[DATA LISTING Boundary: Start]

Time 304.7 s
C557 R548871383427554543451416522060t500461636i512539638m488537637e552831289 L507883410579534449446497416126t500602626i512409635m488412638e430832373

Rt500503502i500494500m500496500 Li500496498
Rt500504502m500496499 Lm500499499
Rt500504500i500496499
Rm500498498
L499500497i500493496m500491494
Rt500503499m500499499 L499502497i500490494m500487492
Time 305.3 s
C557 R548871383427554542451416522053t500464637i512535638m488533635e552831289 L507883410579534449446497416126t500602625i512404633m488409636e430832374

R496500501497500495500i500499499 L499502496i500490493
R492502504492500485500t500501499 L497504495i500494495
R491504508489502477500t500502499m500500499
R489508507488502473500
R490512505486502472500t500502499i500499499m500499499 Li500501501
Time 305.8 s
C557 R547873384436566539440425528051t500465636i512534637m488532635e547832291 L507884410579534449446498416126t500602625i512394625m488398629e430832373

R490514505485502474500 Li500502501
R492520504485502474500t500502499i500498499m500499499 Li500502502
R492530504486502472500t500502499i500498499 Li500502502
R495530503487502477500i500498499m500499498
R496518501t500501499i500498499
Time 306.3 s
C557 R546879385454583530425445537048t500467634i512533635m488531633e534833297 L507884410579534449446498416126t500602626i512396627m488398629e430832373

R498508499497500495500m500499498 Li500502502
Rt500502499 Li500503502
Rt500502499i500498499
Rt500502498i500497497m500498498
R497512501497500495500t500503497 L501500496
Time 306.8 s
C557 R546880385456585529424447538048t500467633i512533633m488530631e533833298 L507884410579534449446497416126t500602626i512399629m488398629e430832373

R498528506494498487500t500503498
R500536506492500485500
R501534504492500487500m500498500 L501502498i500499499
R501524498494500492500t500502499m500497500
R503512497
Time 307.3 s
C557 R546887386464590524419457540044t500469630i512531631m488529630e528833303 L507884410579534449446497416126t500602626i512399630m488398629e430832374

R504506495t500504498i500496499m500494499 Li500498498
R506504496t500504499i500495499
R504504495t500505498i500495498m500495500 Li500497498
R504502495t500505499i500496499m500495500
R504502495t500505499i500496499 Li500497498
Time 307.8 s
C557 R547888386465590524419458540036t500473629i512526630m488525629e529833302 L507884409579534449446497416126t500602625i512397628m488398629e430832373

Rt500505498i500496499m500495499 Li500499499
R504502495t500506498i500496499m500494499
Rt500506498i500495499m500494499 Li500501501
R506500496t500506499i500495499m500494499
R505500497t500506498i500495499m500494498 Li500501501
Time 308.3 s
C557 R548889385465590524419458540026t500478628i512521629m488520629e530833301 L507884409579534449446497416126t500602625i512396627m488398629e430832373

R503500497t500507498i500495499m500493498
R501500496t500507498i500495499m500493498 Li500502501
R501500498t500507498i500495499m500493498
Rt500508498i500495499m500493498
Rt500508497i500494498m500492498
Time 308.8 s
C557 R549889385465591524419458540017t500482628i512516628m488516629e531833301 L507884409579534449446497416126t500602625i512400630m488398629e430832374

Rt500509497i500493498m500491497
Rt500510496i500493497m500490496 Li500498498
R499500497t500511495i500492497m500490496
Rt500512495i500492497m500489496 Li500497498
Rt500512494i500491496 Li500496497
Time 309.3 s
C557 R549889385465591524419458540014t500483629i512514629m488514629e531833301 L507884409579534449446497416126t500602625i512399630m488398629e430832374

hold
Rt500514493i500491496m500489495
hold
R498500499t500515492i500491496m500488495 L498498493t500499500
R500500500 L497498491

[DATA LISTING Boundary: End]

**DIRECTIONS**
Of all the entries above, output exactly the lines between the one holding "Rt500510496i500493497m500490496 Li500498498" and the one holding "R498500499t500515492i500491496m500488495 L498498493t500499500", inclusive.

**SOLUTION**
Rt500510496i500493497m500490496 Li500498498
R499500497t500511495i500492497m500490496
Rt500512495i500492497m500489496 Li500497498
Rt500512494i500491496 Li500496497
Time 309.3 s
C557 R549889385465591524419458540014t500483629i512514629m488514629e531833301 L507884409579534449446497416126t500602625i512399630m488398629e430832374

hold
Rt500514493i500491496m500489495
hold
R498500499t500515492i500491496m500488495 L498498493t500499500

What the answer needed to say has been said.